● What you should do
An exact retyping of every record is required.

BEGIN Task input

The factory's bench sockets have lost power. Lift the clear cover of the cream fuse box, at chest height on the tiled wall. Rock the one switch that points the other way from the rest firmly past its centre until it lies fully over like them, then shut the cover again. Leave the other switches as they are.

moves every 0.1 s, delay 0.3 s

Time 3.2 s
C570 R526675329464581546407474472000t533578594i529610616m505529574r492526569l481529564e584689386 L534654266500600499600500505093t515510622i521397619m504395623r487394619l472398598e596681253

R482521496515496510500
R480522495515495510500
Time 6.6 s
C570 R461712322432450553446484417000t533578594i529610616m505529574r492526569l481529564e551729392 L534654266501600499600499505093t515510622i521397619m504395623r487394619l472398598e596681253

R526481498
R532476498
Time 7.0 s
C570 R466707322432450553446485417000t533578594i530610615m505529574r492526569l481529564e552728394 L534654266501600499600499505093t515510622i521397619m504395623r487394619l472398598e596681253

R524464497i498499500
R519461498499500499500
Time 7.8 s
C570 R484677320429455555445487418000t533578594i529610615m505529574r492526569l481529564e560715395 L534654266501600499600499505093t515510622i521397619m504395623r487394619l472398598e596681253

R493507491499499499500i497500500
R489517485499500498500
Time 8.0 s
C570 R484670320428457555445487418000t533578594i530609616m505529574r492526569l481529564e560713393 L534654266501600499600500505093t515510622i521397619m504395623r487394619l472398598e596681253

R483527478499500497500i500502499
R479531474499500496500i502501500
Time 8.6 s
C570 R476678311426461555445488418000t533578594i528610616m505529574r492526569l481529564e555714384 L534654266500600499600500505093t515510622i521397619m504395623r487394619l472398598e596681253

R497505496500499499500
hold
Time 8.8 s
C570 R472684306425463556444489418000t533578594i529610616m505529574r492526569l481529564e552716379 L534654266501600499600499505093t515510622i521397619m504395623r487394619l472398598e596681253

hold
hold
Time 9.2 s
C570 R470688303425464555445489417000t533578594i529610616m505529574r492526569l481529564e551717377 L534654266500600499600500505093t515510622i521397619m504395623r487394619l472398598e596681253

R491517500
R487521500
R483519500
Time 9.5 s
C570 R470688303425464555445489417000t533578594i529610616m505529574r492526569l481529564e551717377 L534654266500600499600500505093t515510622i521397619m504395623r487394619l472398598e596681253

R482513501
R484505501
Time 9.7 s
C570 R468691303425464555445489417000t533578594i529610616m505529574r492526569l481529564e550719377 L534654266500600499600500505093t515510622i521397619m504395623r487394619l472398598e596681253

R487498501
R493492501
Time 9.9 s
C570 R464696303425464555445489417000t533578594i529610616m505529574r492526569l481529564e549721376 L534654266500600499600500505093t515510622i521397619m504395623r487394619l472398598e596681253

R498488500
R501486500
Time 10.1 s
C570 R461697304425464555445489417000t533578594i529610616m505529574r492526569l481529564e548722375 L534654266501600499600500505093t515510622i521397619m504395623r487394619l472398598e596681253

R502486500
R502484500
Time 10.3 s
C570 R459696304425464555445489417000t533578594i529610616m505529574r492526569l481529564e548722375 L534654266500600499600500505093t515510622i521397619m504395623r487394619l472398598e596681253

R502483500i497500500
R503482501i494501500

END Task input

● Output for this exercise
The factory's bench sockets have lost power. Lift the clear cover of the cream fuse box, at chest height on the tiled wall. Rock the one switch that points the other way from the rest firmly past its centre until it lies fully over like them, then shut the cover again. Leave the other switches as they are.

moves every 0.1 s, delay 0.3 s

Time 3.2 s
C570 R526675329464581546407474472000t533578594i529610616m505529574r492526569l481529564e584689386 L534654266500600499600500505093t515510622i521397619m504395623r487394619l472398598e596681253

R482521496515496510500
R480522495515495510500
Time 6.6 s
C570 R461712322432450553446484417000t533578594i529610616m505529574r492526569l481529564e551729392 L534654266501600499600499505093t515510622i521397619m504395623r487394619l472398598e596681253

R526481498
R532476498
Time 7.0 s
C570 R466707322432450553446485417000t533578594i530610615m505529574r492526569l481529564e552728394 L534654266501600499600499505093t515510622i521397619m504395623r487394619l472398598e596681253

R524464497i498499500
R519461498499500499500
Time 7.8 s
C570 R484677320429455555445487418000t533578594i529610615m505529574r492526569l481529564e560715395 L534654266501600499600499505093t515510622i521397619m504395623r487394619l472398598e596681253

R493507491499499499500i497500500
R489517485499500498500
Time 8.0 s
C570 R484670320428457555445487418000t533578594i530609616m505529574r492526569l481529564e560713393 L534654266501600499600500505093t515510622i521397619m504395623r487394619l472398598e596681253

R483527478499500497500i500502499
R479531474499500496500i502501500
Time 8.6 s
C570 R476678311426461555445488418000t533578594i528610616m505529574r492526569l481529564e555714384 L534654266500600499600500505093t515510622i521397619m504395623r487394619l472398598e596681253

R497505496500499499500
hold
Time 8.8 s
C570 R472684306425463556444489418000t533578594i529610616m505529574r492526569l481529564e552716379 L534654266501600499600499505093t515510622i521397619m504395623r487394619l472398598e596681253

hold
hold
Time 9.2 s
C570 R470688303425464555445489417000t533578594i529610616m505529574r492526569l481529564e551717377 L534654266500600499600500505093t515510622i521397619m504395623r487394619l472398598e596681253

R491517500
R487521500
R483519500
Time 9.5 s
C570 R470688303425464555445489417000t533578594i529610616m505529574r492526569l481529564e551717377 L534654266500600499600500505093t515510622i521397619m504395623r487394619l472398598e596681253

R482513501
R484505501
Time 9.7 s
C570 R468691303425464555445489417000t533578594i529610616m505529574r492526569l481529564e550719377 L534654266500600499600500505093t515510622i521397619m504395623r487394619l472398598e596681253

R487498501
R493492501
Time 9.9 s
C570 R464696303425464555445489417000t533578594i529610616m505529574r492526569l481529564e549721376 L534654266500600499600500505093t515510622i521397619m504395623r487394619l472398598e596681253

R498488500
R501486500
Time 10.1 s
C570 R461697304425464555445489417000t533578594i529610616m505529574r492526569l481529564e548722375 L534654266501600499600500505093t515510622i521397619m504395623r487394619l472398598e596681253

R502486500
R502484500
Time 10.3 s
C570 R459696304425464555445489417000t533578594i529610616m505529574r492526569l481529564e548722375 L534654266500600499600500505093t515510622i521397619m504395623r487394619l472398598e596681253

R502483500i497500500
R503482501i494501500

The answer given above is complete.